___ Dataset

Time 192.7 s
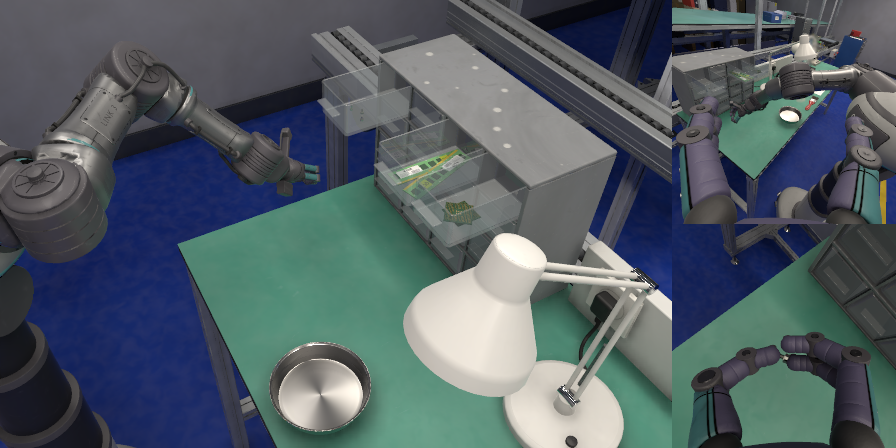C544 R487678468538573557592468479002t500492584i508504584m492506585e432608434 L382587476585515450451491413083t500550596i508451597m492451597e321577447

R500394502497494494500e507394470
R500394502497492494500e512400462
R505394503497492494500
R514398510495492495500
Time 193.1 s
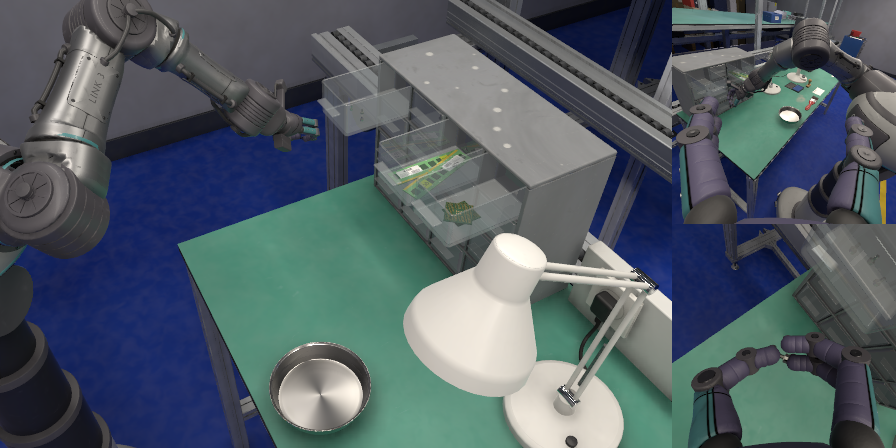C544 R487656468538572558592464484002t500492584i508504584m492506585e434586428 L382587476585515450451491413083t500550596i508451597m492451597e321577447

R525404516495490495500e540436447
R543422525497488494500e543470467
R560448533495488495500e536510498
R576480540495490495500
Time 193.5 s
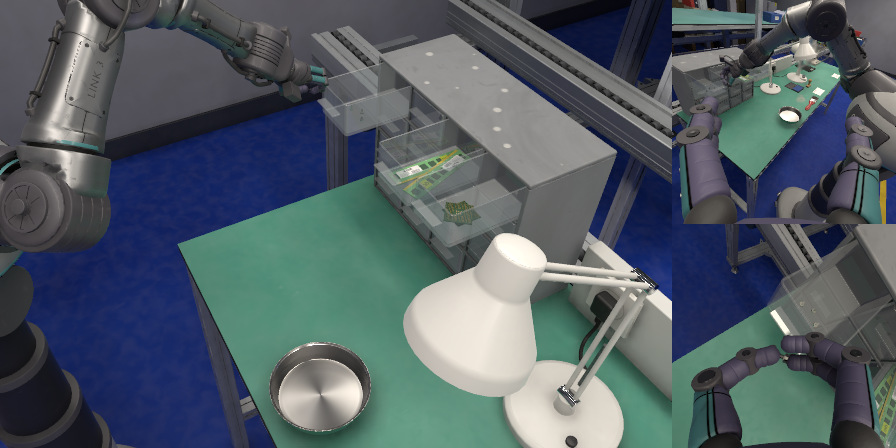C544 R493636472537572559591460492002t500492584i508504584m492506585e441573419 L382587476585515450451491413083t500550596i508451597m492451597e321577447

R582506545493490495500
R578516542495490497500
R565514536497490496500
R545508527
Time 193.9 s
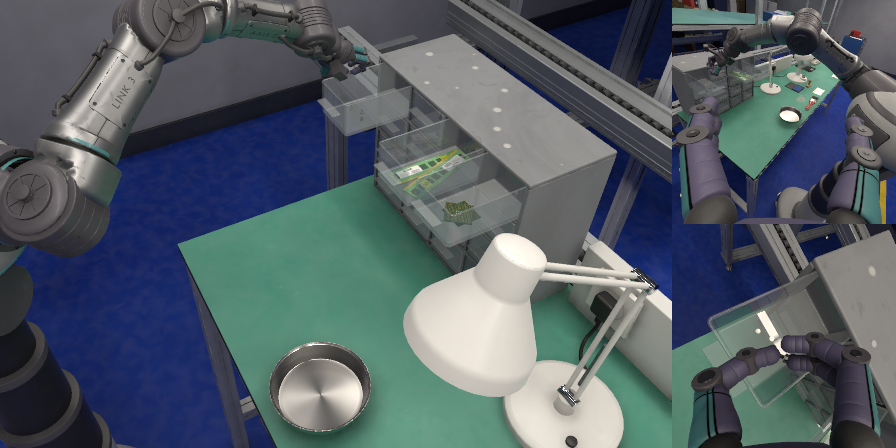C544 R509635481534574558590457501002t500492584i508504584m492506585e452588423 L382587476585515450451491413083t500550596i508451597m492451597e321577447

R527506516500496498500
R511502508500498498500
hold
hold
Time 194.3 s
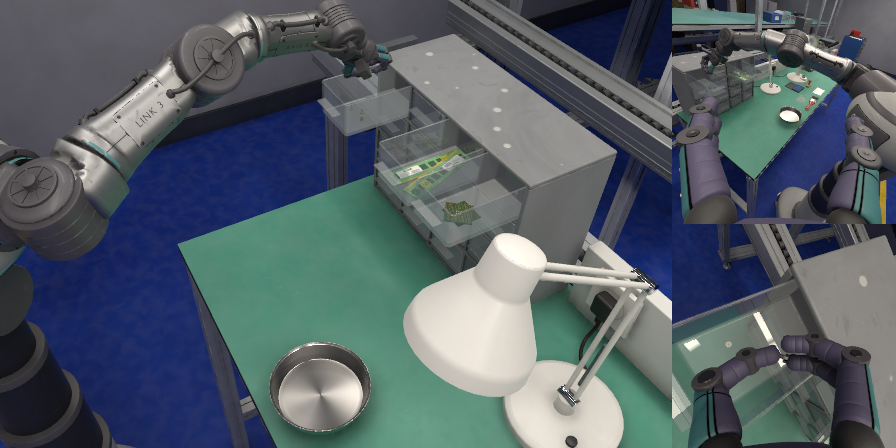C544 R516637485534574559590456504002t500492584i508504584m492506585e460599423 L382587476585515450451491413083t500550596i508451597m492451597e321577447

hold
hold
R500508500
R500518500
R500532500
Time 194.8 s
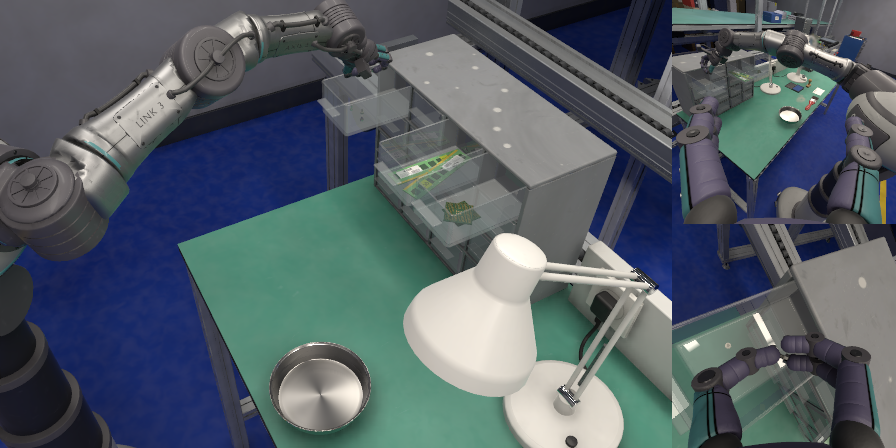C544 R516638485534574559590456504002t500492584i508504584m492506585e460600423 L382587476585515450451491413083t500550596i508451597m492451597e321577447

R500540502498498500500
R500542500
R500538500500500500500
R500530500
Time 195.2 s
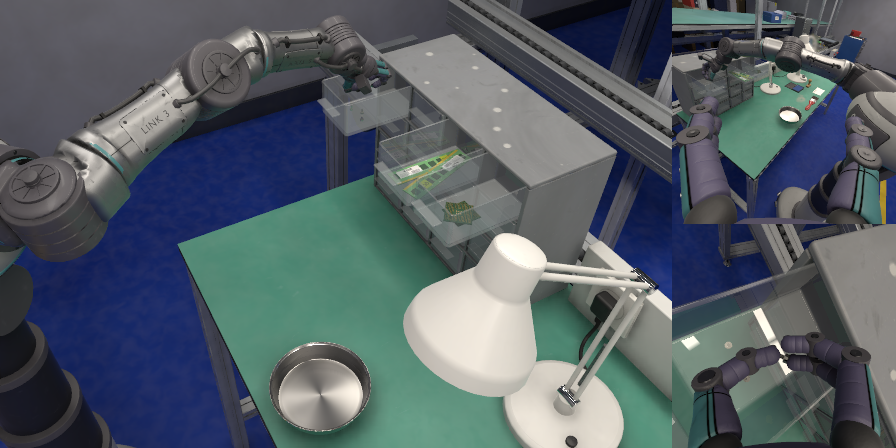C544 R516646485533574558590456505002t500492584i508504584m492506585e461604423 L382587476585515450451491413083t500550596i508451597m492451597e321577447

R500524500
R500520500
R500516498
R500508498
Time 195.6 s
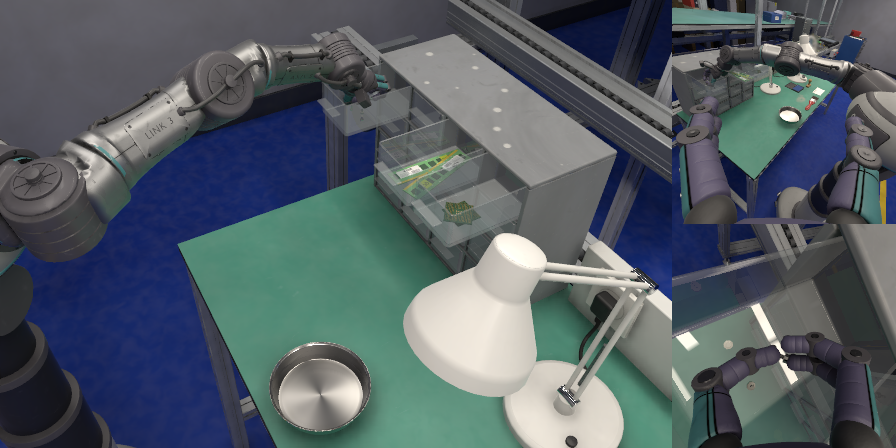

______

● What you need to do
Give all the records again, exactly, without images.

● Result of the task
Time 192.7 s
C544 R487678468538573557592468479002t500492584i508504584m492506585e432608434 L382587476585515450451491413083t500550596i508451597m492451597e321577447

R500394502497494494500e507394470
R500394502497492494500e512400462
R505394503497492494500
R514398510495492495500
Time 193.1 s
C544 R487656468538572558592464484002t500492584i508504584m492506585e434586428 L382587476585515450451491413083t500550596i508451597m492451597e321577447

R525404516495490495500e540436447
R543422525497488494500e543470467
R560448533495488495500e536510498
R576480540495490495500
Time 193.5 s
C544 R493636472537572559591460492002t500492584i508504584m492506585e441573419 L382587476585515450451491413083t500550596i508451597m492451597e321577447

R582506545493490495500
R578516542495490497500
R565514536497490496500
R545508527
Time 193.9 s
C544 R509635481534574558590457501002t500492584i508504584m492506585e452588423 L382587476585515450451491413083t500550596i508451597m492451597e321577447

R527506516500496498500
R511502508500498498500
hold
hold
Time 194.3 s
C544 R516637485534574559590456504002t500492584i508504584m492506585e460599423 L382587476585515450451491413083t500550596i508451597m492451597e321577447

hold
hold
R500508500
R500518500
R500532500
Time 194.8 s
C544 R516638485534574559590456504002t500492584i508504584m492506585e460600423 L382587476585515450451491413083t500550596i508451597m492451597e321577447

R500540502498498500500
R500542500
R500538500500500500500
R500530500
Time 195.2 s
C544 R516646485533574558590456505002t500492584i508504584m492506585e461604423 L382587476585515450451491413083t500550596i508451597m492451597e321577447

R500524500
R500520500
R500516498
R500508498
Time 195.6 s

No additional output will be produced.